Kejutan Dari Galaxy S10

       Hanya dalam beberapa bulan kedepan Samsung akan merilis ketiga seri ponsel kelas atasnya yang terbaru dengan seri Galaxy S10. Selama ini sudah banyak sekali bocoran bocoran informasi yang diberikan oleh perusahaan Samsung sendiri dan hal tersebut sangat berbeda dengan ponsel seri Galaxy S yang sebelum sebelumnya.

       Disamping untuk merayakan 10 tahun sejak pertama kalinya seri Galaxy S dirilis, Samsung juga saat ini sedang mengalami keadaan yang kurang bagus jika dibandingkan dengan tahun tahun sebelumnya dengan mengalami penurunan penjualan hingga 33% dibandingkan dengan tahun sebelumnya.

        Dengan alasan yang sama juga Samsung sekaligus memberikan bocoran sebanyak mungkin, sehingga tanpa menggunakan jasa iklan pun perusahaan tersebut telah membuat iklannya sendiri melalui bocoran informasi yang mereka buat. Tidak hanya menghemat pengeluaran perusahaan untuk modal beriklan, namun penggunaan media seperti itu juga sangat berguna sekali untuk masa sekarang ini.

        Banyak orang yang juga penasaran akan bentuk dan teknologi apa saja yang akan dimiliki oleh ponsel Samsung Galaxy S10 terbaru nantinya. Menurut bocoran terbaru dari pihak Samsung, seri Galaxy S10 ini nantinya akan memiliki teknologi wireless charging yang dapat digunakan untuk mengisi baterai perangkat lain yang juga menggunakan teknologi mengecas secara wireless juga.

Fitur teknologi tersebut sebenarnya bukanlah sesuatu yang baru, sebab teknologi tersebut telah ada dan digunakan pada ponsel milik Huawei sebelumnya.
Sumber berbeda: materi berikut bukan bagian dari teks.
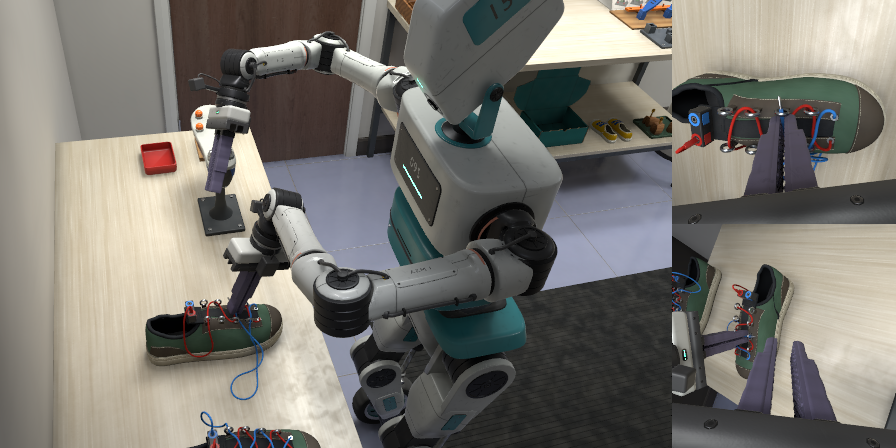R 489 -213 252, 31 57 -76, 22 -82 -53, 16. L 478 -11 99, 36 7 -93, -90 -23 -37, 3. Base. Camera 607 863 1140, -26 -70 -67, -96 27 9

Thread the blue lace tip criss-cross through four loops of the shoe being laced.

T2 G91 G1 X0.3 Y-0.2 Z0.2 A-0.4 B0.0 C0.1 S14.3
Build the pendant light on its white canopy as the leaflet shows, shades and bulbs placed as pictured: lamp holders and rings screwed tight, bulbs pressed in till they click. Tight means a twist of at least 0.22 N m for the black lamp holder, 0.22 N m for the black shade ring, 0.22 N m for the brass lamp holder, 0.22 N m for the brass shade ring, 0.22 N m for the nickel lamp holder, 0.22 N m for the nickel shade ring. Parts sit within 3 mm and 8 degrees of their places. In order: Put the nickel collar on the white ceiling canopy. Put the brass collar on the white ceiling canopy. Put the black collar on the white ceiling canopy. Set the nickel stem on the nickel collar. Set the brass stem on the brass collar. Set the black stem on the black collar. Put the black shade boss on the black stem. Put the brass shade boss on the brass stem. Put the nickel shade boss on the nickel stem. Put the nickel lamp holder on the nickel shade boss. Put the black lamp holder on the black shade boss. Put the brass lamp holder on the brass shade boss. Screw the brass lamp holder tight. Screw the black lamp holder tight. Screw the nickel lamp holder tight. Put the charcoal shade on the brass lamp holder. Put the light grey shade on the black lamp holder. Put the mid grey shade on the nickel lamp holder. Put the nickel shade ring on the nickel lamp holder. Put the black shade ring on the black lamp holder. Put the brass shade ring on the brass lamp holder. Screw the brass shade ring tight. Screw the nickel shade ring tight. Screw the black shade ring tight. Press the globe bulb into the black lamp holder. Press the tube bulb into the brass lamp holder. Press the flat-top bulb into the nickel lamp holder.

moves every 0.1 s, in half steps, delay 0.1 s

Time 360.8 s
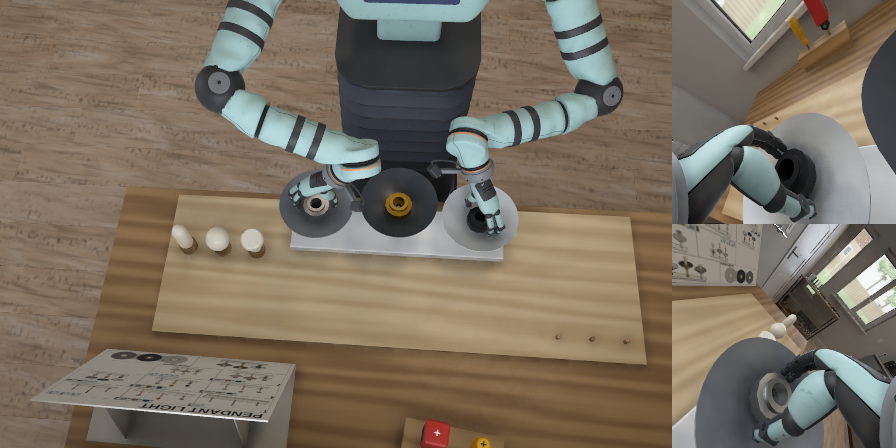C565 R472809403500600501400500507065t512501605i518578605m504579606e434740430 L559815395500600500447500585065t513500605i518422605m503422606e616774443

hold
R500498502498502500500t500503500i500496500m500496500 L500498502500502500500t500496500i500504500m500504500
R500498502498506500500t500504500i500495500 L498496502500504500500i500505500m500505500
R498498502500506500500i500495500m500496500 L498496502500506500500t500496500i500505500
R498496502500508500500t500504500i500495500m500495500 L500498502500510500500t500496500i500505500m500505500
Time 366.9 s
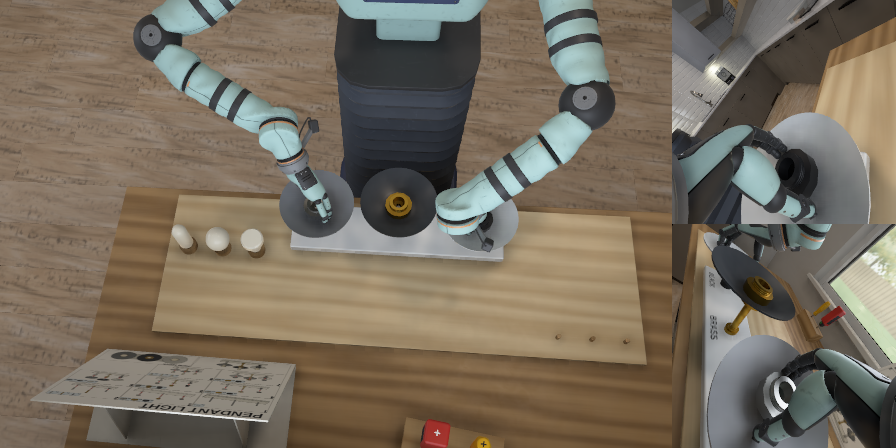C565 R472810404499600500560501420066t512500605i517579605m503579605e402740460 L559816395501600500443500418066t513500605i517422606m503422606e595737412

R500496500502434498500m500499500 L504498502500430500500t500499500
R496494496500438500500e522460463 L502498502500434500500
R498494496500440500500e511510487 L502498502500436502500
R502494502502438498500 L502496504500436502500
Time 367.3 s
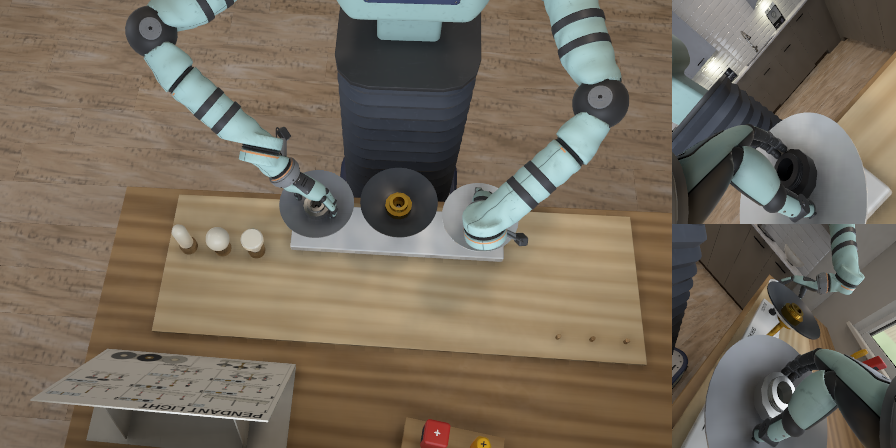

Namun fitur tersebut untuk saat ini masih terbilang sesuatu teknologi yang baru.

Ponsel Lipat Pertama Xiaomi

        Sepertinya Xiaomi tidak ingin melewatkan satu momen penting sekalipun untuk para pesaing pesaingnya. Menurut informasi yang beredar belakangan ini perusahaan Samsung akan mencoba merealisasikan ponsel konsep yang sudah ada sejak lama, yaitu sebuah ponsel yang memiliki layar yang dapat dilipat sehingga akan membuat ukuran sebuah tablet menjadi seperti sebuah ponsel.

       Hal tersebut telah membuat perusahaan Xiaomi dengan sigap dan segera untuk merilis ponsel dengan konsep lipat tersebut menjadi yang pertama dirilis kepasaran. Uniknya adalah dalam waktu yang singkat Xiaomi berhasil menjawab tantangan dari Samsung yang selama lebih dari empat tahun yang lalu telah memiliki ide untuk membuat ponsel tersebut.
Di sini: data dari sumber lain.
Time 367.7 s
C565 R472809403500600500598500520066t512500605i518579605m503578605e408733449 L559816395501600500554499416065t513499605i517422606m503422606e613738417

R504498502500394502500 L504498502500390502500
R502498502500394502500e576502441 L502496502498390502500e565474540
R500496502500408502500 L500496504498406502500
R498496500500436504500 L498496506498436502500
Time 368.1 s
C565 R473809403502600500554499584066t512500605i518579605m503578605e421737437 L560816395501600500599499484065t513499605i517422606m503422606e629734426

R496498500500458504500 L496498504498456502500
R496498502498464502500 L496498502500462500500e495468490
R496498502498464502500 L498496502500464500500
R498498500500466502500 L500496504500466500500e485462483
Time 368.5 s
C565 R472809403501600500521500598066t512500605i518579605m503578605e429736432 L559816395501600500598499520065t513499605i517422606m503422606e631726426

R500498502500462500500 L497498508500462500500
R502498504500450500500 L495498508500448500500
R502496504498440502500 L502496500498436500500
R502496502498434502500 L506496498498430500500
Untuk ponsel yang memiliki layar yang dapat dilipat oleh perusahaan Samsung hingga saat ini bentuk dan fitur apa saja yang akan dimilikinya belum ada penjelasan secara lengkap dan hanya ukuran layarnya saja yang dapat diberitahukan oleh Samsung secara resmi beberapa saat yang lalu.

Berbeda dengan ponsel lipat yang dibuat oleh perusahaan Xiaomi yang telah memberikan dua kali bocoran video yang lebih jelas dari ponsel lipat milik Samsung. Pada video bocoran kedua milik Xiaomi, tampilan ponsel dan juga tampilan UI yang dimiliki oleh ponsel ini sangat berbeda dari tampilan ponsel ponsel lain yang ada saat ini, walaupun masih terasa sekali ciri khas Xiaomi didalamnya.
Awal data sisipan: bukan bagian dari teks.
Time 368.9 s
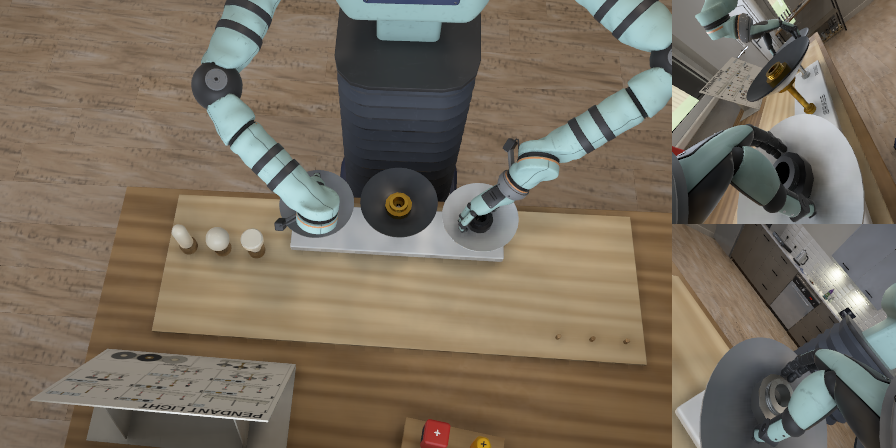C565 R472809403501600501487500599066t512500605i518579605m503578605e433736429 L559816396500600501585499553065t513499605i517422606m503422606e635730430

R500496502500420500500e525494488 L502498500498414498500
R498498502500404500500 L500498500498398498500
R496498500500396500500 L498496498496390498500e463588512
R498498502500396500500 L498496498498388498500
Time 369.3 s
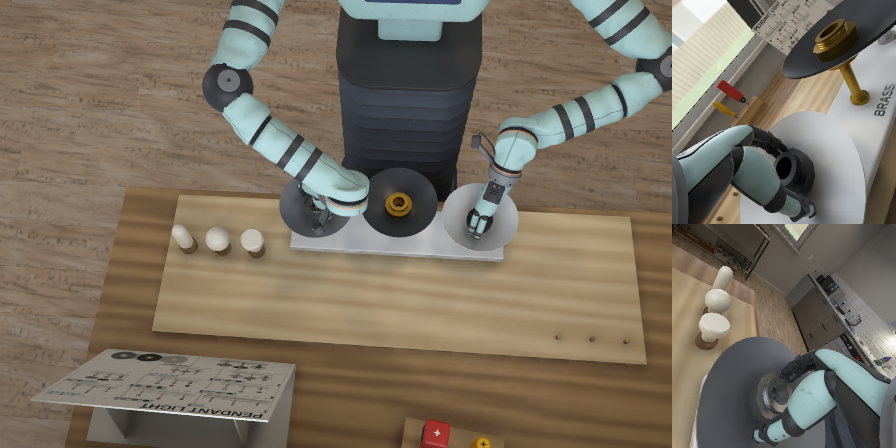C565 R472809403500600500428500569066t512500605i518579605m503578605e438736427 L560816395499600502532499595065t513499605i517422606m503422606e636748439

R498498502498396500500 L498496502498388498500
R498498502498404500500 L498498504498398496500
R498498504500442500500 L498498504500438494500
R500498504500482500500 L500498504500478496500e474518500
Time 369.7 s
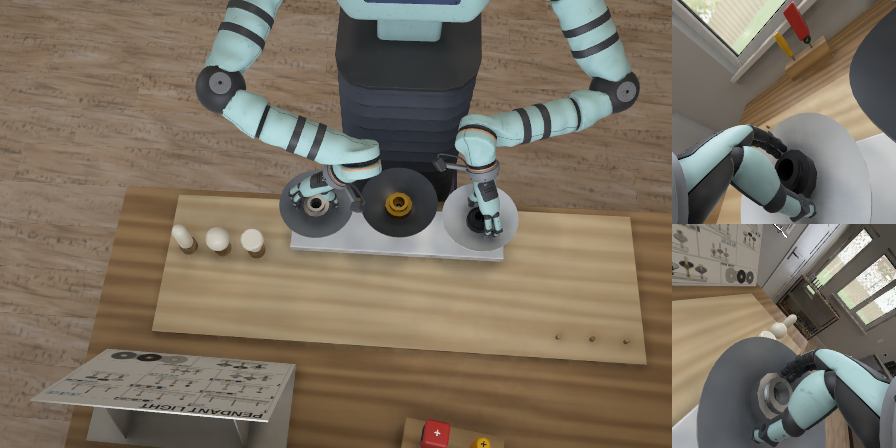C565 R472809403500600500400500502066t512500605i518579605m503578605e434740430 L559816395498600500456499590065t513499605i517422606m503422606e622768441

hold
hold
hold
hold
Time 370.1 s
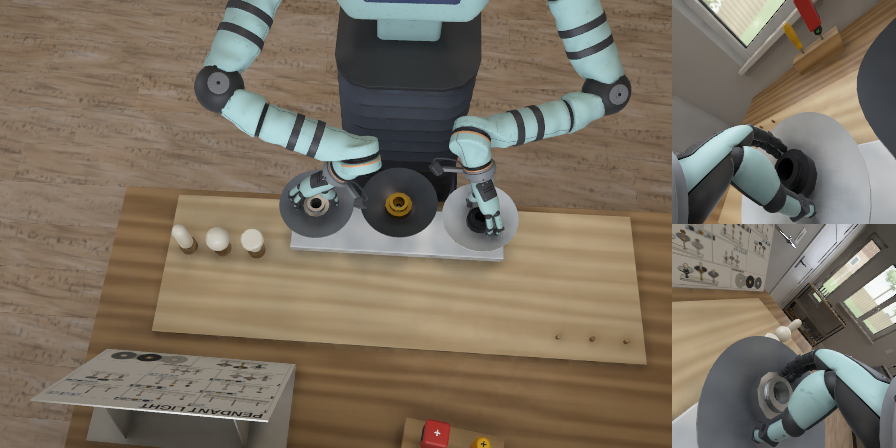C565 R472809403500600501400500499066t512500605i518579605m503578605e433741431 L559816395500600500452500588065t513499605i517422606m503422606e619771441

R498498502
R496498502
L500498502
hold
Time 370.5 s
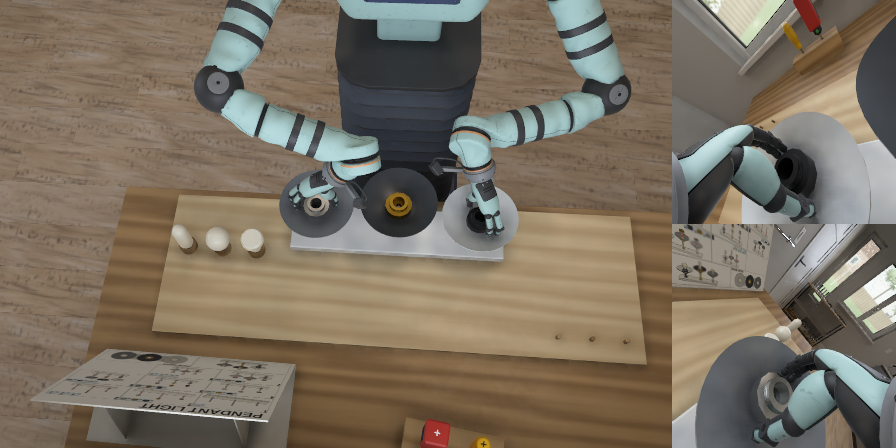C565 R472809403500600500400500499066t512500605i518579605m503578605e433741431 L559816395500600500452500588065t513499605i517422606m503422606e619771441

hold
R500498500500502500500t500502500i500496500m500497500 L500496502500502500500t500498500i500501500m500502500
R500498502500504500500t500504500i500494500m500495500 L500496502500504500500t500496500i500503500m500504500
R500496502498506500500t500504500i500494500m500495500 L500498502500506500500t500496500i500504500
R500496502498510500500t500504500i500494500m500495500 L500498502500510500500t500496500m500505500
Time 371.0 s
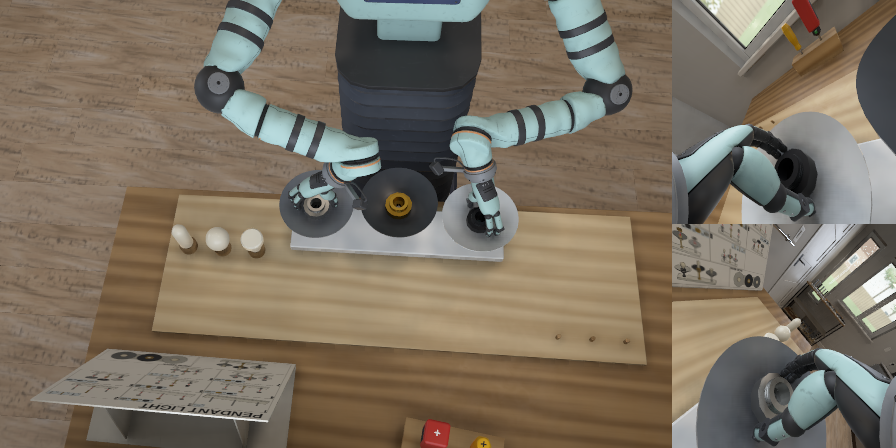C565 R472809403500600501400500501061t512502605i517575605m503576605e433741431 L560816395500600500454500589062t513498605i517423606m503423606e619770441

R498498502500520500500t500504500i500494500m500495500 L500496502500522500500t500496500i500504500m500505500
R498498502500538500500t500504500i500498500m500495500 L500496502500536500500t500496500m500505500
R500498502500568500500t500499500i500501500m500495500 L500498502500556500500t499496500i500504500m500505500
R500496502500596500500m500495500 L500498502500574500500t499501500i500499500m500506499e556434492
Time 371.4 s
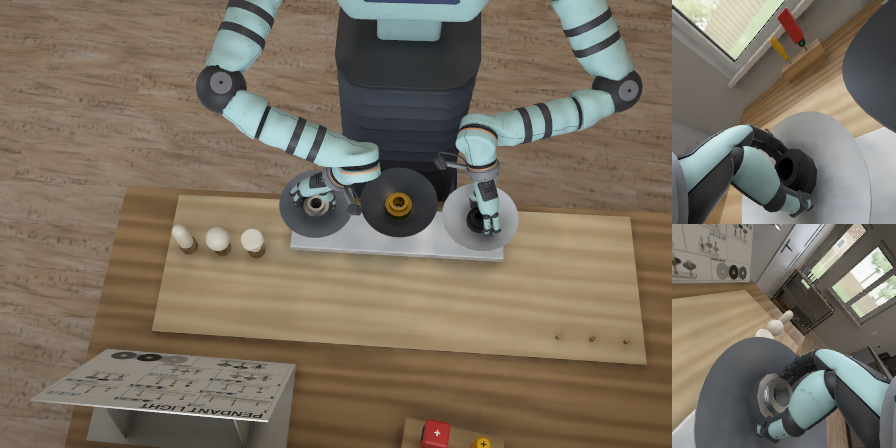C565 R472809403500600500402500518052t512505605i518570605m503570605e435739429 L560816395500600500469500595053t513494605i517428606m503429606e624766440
Windows Phone Berakhir di 2020

       Pada awalnya perusahaan yang berbasis Software komputer ini dengan yakin dan percaya diri mencoba melangkah memasuki dunia ponsel. Nama perusahaan Microsoft dengan operasi sistem Windows nya pasti tidak asing lagi bagi kalangan para pengguna komputer, namun akan menjadi aneh dan tidak biasa ketika operasi sistem Windows ini digunakan pada ponsel.

       Microsoft memasuki dunia ponsel saat masih banyaknya operasi sistem yang digunakan oleh ponsel saat itu, sebut saja seperti IOS, Android, Symbian, dan juga masih pada jamannya ponsel Blackberry berada pada masa puncak kejayaan nya. Saat itu masih terasa sangat wajar sekali jika beberapa pengguna ada yang ingin mencoba menggunakan sistem operasi yang baru saja hadir.

        Tetapi seiring berjalannya waktu, satu demi satu operasi sistem yang kalah bersaing telah menghilang, dan saat ini hanya menyisakan dua operasi sistem yang terbaik saja yakni IOS dan juga Android. Kedua operasi sistem ini banyak digunakan karena dari segi tampilan dan fungsinya sangat mudah digunakan juga selalu mendapatkan update baru yang lebih meningkatkan kualitas penggunaan aplikasi menjadi lebih ringan.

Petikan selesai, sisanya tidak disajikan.